By DPA
Strasbourg (France) : The Council of Europe demanded Wednesday that terrorist suspects on secret European Union (EU) and United Nations lists should have at least minimal protection under the law.
People on the lists should be informed of the allegations against them, the council decided by a large majority in a parliamentary assembly in the French city of Strasbourg.
The assembly stressed that there should be a time limit to any entry on terrorist-suspect lists.
The EU and the UN should alter the procedure by which people are placed on the lists to “comply with the principles of the rule of law and human rights.”

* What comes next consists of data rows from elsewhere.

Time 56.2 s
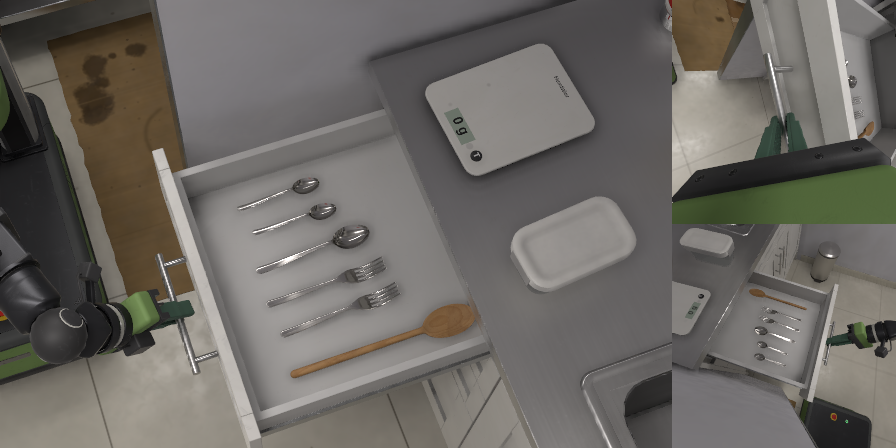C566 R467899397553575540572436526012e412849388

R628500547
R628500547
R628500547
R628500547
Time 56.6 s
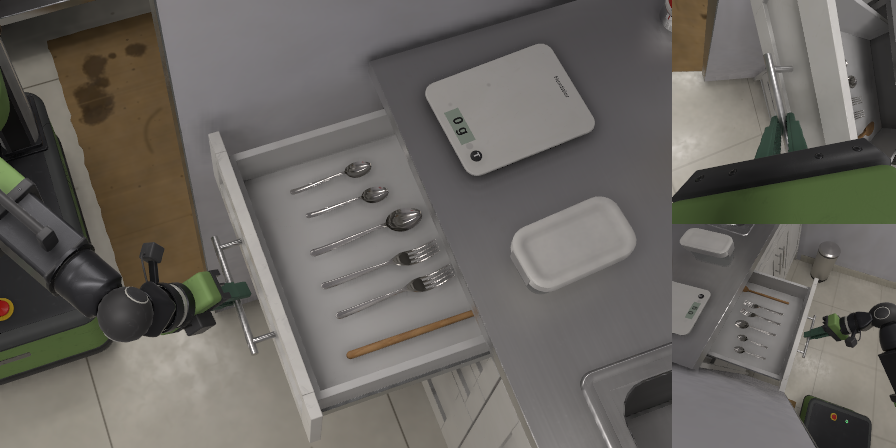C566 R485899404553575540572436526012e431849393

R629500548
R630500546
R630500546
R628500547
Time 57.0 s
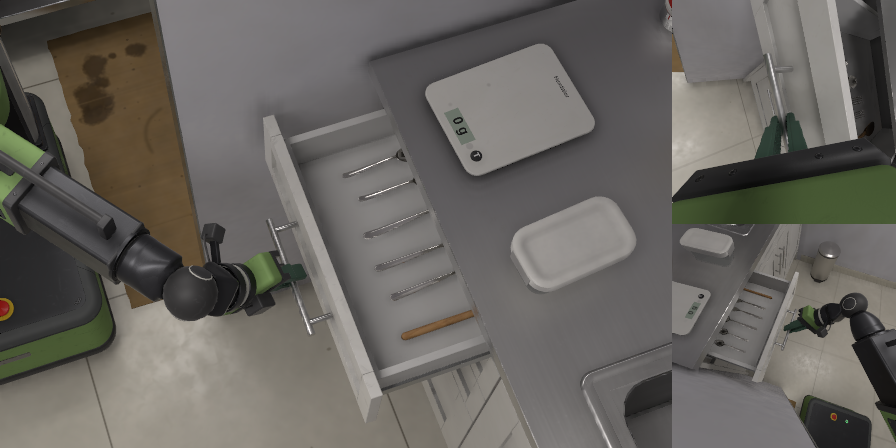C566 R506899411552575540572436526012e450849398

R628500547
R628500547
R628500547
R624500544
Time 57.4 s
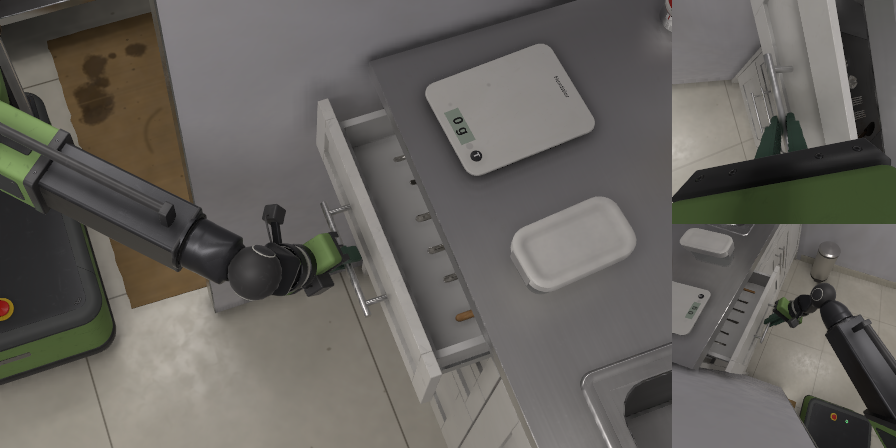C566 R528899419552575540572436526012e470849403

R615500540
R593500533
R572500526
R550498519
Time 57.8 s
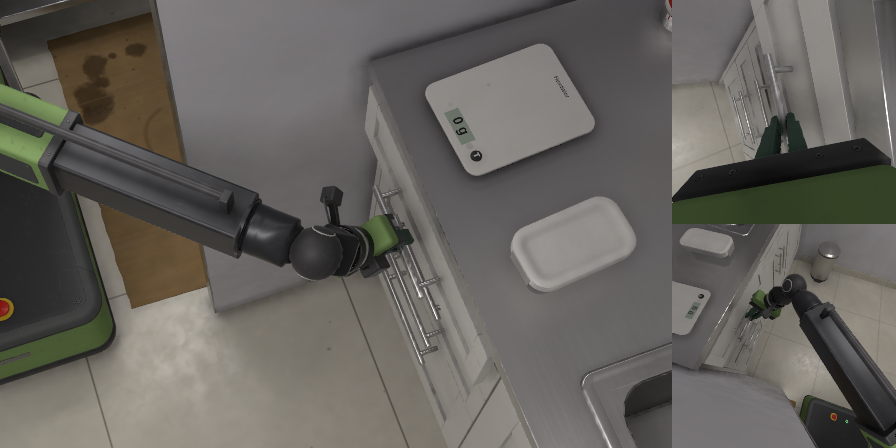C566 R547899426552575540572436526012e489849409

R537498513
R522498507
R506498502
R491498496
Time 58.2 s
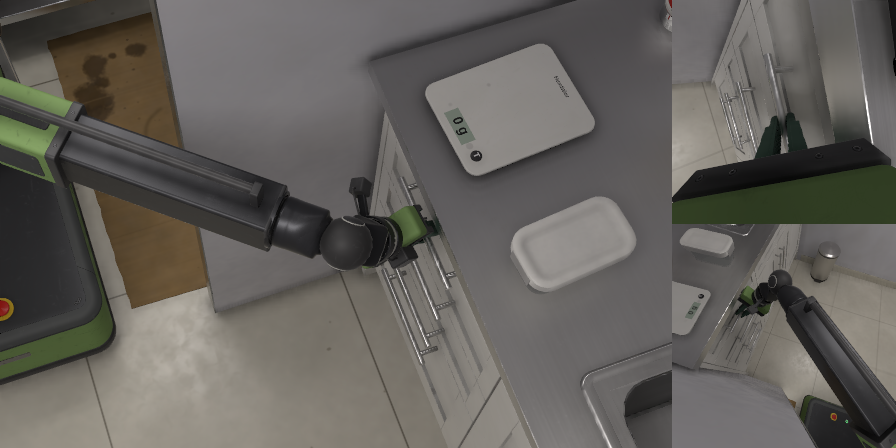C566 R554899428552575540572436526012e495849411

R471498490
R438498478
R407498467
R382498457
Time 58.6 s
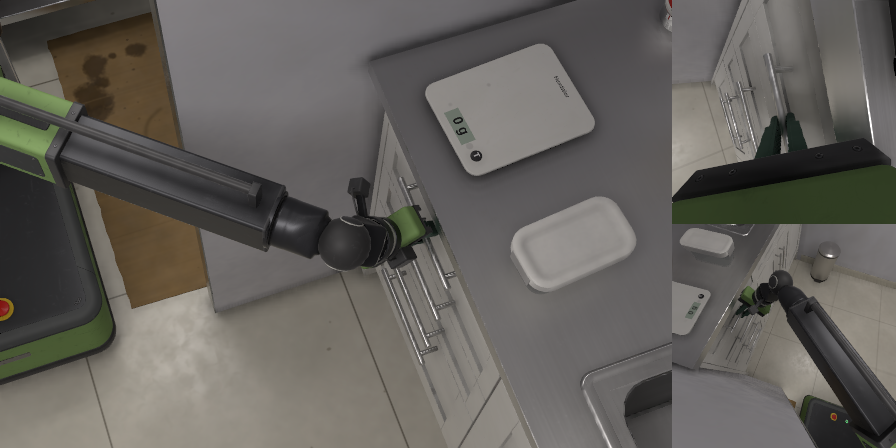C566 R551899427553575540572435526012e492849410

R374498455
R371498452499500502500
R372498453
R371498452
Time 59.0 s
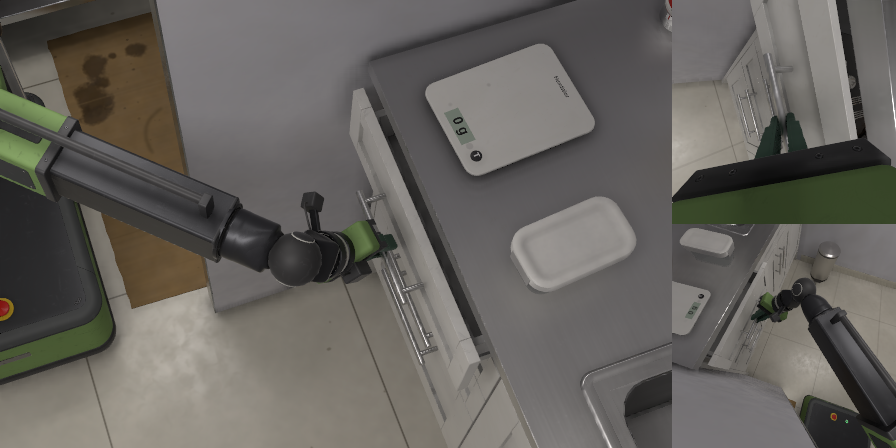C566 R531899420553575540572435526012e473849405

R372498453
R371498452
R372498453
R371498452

The council heard the example of the People’s Mujahedin of Iran (PMOI), which successfully fought a case against being classified as a terrorist organization at the European Court of Justice, but which still remains on the blacklist.
The PMOI has said that it has launched a fresh case to have its name removed.
“People remain on these lists for years without knowing why, and their lives are ruined,” said liberal Swiss lawmaker Dick Marty, who in November 2007 denounced the “arbitrary practices” in drawing up the lists.
Being placed on the list was tantamount to “a kind of death sentence” for individuals, Marty said.
Their accounts were frozen and business activities destroyed, as they were banned from doing business, and they couldn’t travel outside their countries, he said.
Marty, 63 and a former state prosecutor, made a name for himself in Europe by investigating undercover CIA “rendition” flights and prisons.
Marty was unable to say how many innocent people had been placed on the lists.
The United Nations says it has some 370 people worldwide on its blacklist, while the EU has some 60 on its. They were “all Muslim,” Marty said.